The 2023 Writers’ Strike vs. AI: Fighting Creative Bankruptcy

Even the most uncreative, awful stories are better than a world where AI scripts are the default.

The Writers Guild of America officially declared a strike recently—their first in 15 years. The Writer’s Strike of 2007 incidentally also began the very same month as Ogiue Maniax, so while this blog isn’t directly related to their cause, I feel a kind of connection to them. This is a form of writing, after all, even if it isn’t the kind that gets made into TV shows or movies on Netflix. 

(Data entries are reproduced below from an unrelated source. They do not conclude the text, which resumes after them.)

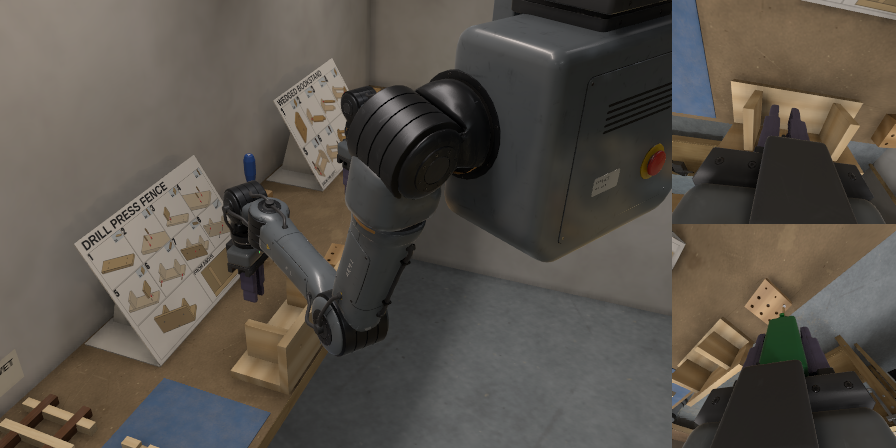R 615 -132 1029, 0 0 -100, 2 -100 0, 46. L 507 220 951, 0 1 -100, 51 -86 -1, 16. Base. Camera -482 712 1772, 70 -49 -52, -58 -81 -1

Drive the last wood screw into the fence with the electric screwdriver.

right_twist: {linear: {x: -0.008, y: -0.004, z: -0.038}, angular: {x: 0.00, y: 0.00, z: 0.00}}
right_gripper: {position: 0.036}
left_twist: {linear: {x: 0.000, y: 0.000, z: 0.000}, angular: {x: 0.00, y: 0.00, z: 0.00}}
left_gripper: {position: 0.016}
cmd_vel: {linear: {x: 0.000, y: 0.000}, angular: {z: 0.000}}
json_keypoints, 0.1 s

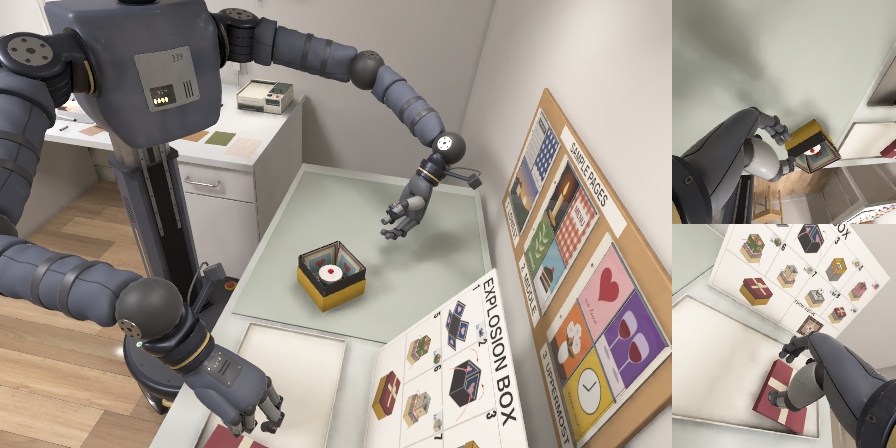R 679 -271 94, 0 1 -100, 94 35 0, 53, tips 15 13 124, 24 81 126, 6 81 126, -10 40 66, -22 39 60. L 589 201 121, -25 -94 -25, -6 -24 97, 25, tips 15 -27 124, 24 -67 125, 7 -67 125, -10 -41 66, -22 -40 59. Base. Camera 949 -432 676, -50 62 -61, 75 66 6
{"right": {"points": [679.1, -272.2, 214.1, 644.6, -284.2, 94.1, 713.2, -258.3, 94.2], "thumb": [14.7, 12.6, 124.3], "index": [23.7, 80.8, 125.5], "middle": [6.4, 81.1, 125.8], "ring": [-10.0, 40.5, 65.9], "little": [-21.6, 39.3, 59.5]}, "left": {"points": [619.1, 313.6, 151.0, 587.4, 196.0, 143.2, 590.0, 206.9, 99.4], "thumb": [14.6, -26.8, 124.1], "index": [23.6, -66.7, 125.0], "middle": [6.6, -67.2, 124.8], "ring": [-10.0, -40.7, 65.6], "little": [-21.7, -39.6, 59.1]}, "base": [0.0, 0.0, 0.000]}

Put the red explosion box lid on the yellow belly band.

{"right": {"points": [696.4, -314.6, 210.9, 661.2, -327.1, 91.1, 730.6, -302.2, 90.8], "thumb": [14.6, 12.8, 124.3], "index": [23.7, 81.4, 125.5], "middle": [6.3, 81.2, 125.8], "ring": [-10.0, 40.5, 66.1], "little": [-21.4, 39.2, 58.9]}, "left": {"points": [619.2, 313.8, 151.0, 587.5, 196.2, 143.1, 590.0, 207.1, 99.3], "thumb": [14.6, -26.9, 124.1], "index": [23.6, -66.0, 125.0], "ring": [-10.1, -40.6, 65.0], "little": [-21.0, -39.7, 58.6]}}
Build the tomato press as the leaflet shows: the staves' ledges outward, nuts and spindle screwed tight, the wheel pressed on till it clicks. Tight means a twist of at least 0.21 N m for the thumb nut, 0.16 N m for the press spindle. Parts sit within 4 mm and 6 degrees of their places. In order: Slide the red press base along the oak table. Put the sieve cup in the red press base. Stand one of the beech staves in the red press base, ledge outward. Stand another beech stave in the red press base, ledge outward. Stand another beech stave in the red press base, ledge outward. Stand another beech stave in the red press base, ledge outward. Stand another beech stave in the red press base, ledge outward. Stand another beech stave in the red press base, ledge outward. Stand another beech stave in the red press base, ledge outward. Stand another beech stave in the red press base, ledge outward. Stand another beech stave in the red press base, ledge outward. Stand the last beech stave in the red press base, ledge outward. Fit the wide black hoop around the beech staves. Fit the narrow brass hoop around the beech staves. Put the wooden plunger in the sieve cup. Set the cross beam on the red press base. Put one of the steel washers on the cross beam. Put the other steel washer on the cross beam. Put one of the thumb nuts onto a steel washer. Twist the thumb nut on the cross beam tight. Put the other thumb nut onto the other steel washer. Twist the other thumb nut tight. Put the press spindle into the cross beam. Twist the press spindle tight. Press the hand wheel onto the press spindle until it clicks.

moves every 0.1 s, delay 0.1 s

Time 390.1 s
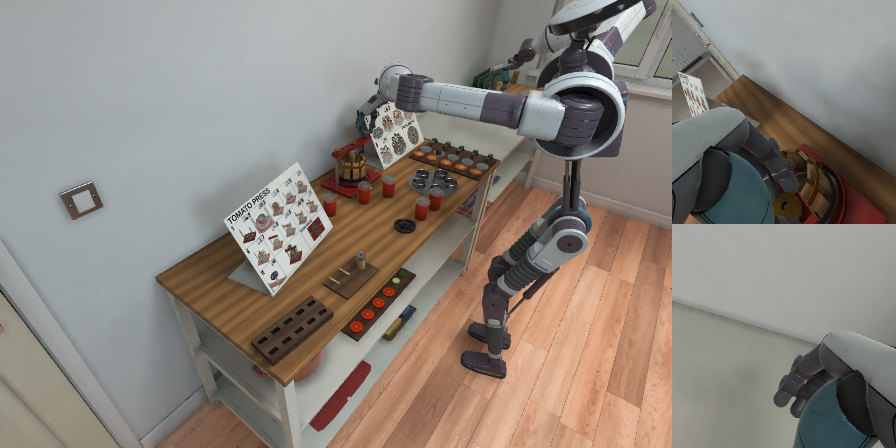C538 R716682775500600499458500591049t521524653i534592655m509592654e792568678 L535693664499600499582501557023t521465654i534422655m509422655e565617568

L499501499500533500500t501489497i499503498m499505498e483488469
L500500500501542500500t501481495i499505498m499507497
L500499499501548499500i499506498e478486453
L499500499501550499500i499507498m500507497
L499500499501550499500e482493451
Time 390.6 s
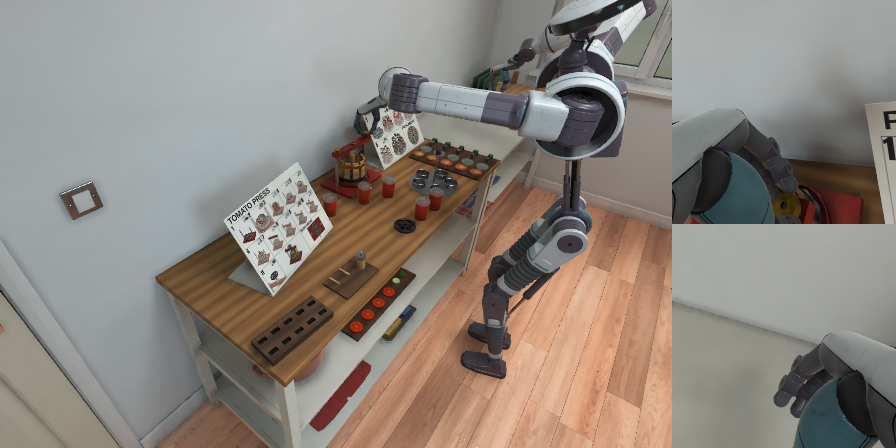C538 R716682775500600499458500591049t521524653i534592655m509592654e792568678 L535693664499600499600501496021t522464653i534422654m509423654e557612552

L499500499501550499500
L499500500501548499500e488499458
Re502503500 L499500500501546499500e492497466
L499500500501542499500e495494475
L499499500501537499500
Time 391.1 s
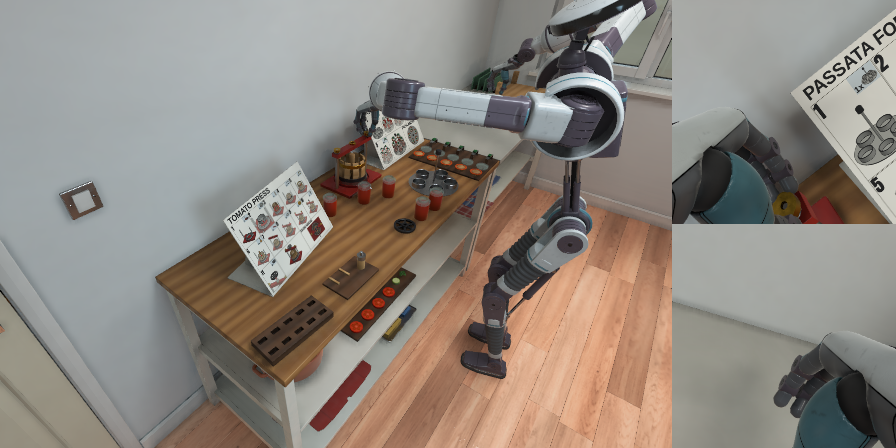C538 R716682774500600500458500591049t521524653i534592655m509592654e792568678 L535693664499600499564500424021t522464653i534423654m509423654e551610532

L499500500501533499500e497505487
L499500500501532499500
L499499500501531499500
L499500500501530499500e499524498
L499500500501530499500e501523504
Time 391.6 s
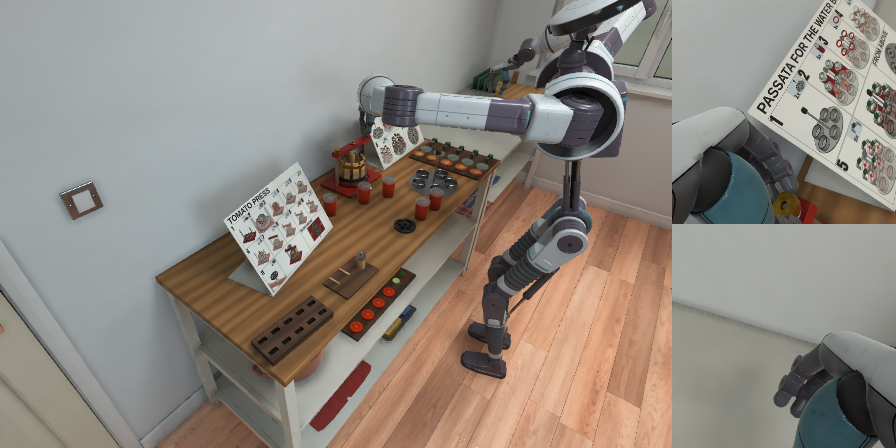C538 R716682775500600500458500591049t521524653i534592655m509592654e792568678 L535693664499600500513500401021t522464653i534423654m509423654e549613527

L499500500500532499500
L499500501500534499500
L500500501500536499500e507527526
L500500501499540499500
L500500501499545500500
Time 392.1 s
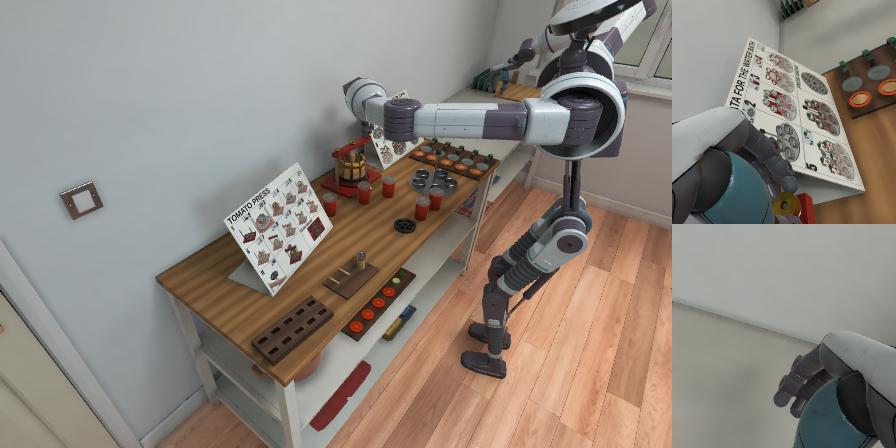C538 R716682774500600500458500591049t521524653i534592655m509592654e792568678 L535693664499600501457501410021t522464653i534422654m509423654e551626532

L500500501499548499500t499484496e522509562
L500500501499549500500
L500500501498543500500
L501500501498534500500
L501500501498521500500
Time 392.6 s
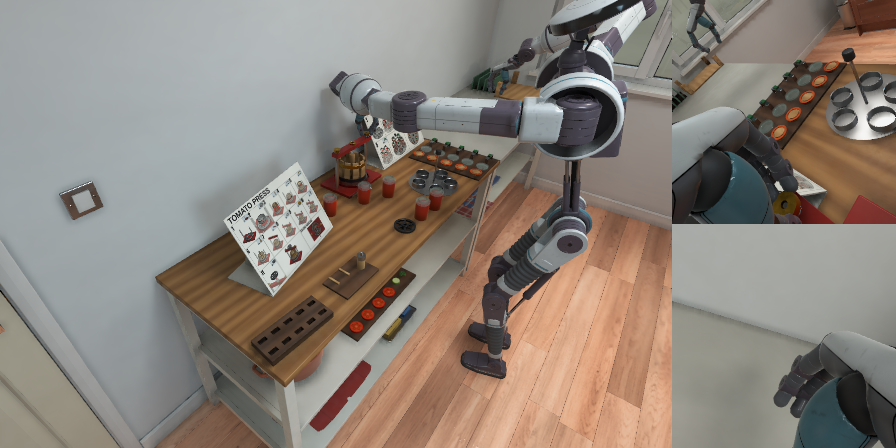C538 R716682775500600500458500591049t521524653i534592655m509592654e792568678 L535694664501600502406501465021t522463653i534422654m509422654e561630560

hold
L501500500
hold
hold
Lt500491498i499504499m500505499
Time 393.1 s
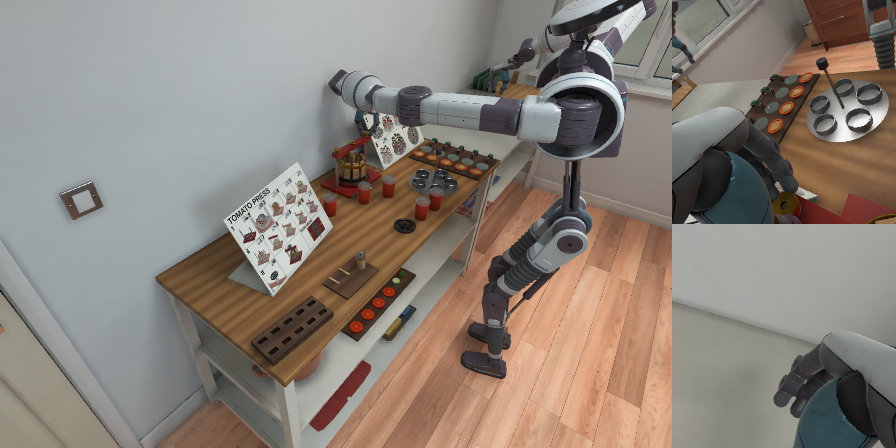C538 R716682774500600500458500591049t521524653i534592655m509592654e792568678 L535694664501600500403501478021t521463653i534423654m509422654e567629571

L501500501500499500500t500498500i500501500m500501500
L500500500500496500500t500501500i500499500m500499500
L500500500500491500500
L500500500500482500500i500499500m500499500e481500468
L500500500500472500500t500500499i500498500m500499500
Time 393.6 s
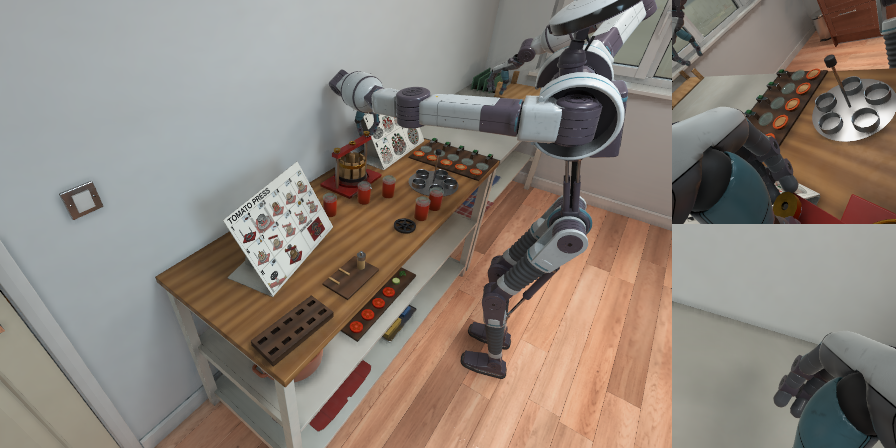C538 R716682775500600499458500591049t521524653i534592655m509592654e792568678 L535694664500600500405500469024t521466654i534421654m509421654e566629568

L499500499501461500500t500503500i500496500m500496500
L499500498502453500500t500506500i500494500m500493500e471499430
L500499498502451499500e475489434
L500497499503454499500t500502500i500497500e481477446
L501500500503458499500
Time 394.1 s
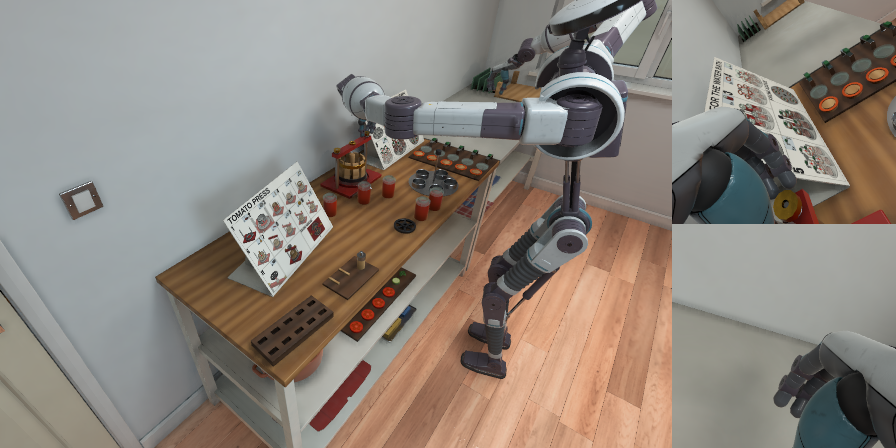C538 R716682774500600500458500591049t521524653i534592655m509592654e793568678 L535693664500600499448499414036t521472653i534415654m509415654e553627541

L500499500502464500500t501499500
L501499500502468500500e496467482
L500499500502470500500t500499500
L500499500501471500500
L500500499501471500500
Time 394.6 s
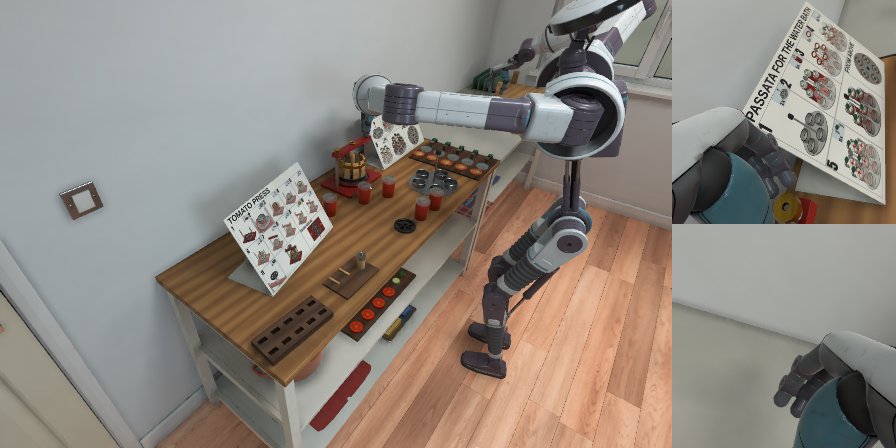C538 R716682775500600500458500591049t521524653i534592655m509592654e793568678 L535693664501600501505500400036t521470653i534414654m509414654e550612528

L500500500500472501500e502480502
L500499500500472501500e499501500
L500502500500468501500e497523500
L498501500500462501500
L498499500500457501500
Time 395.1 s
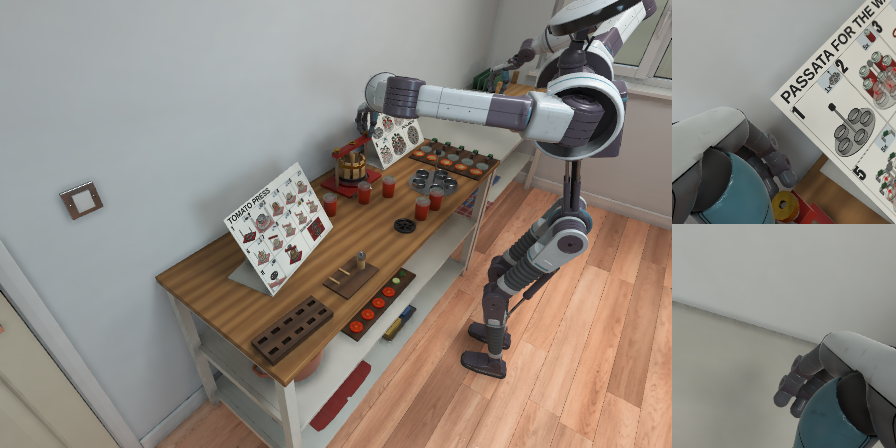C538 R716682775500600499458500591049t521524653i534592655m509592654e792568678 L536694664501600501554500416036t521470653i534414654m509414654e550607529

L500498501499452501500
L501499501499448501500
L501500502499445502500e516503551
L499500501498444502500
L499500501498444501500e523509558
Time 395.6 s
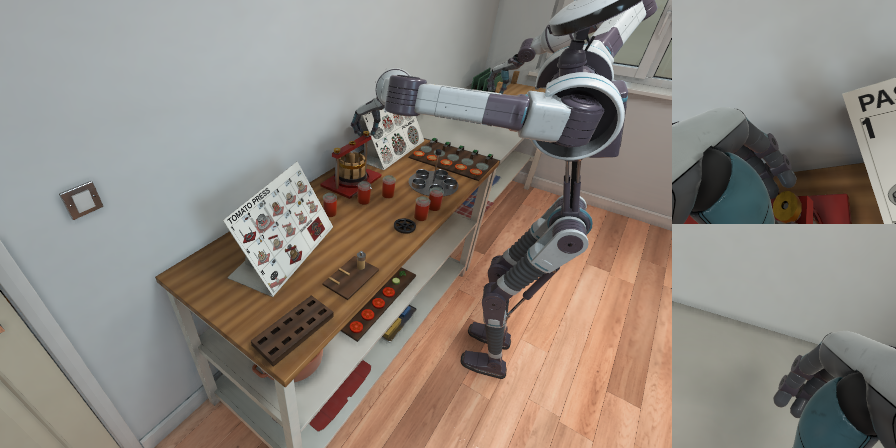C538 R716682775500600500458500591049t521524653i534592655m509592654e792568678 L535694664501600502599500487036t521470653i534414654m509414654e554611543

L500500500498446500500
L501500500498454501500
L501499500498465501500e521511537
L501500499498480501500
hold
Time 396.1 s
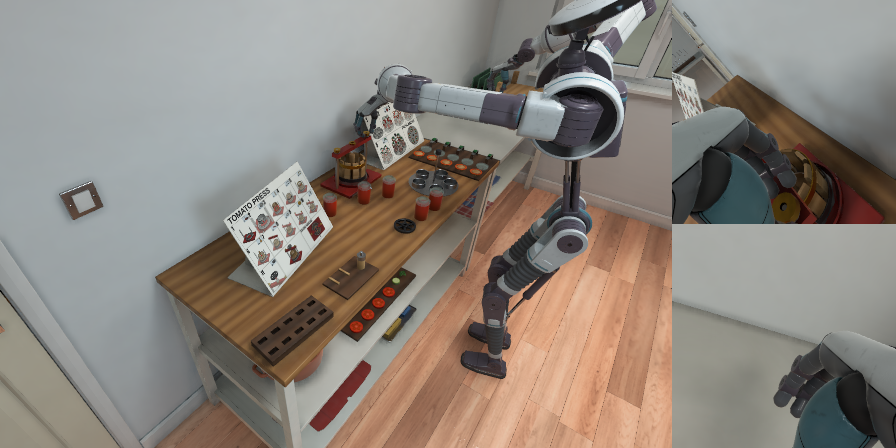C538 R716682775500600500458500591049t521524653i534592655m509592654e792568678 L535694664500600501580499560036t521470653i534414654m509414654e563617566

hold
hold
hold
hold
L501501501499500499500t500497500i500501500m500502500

I’m in full support of this strike, but one thing I want to focus on is their preemptive motive to restrict the use and crediting of AI software like ChatGPT, and to emphasize that all writers need to be human. The worry, as far as I can tell, is that studios and media companies will try to use AI to churn out basic scripts and then have the writers clean them up for less pay than they’d normally get. In the highly capitalist United States of America, we’re accustomed to seeing cost-cutting measures that punish the workers and reward the executives, so this would hardly be a surprising development.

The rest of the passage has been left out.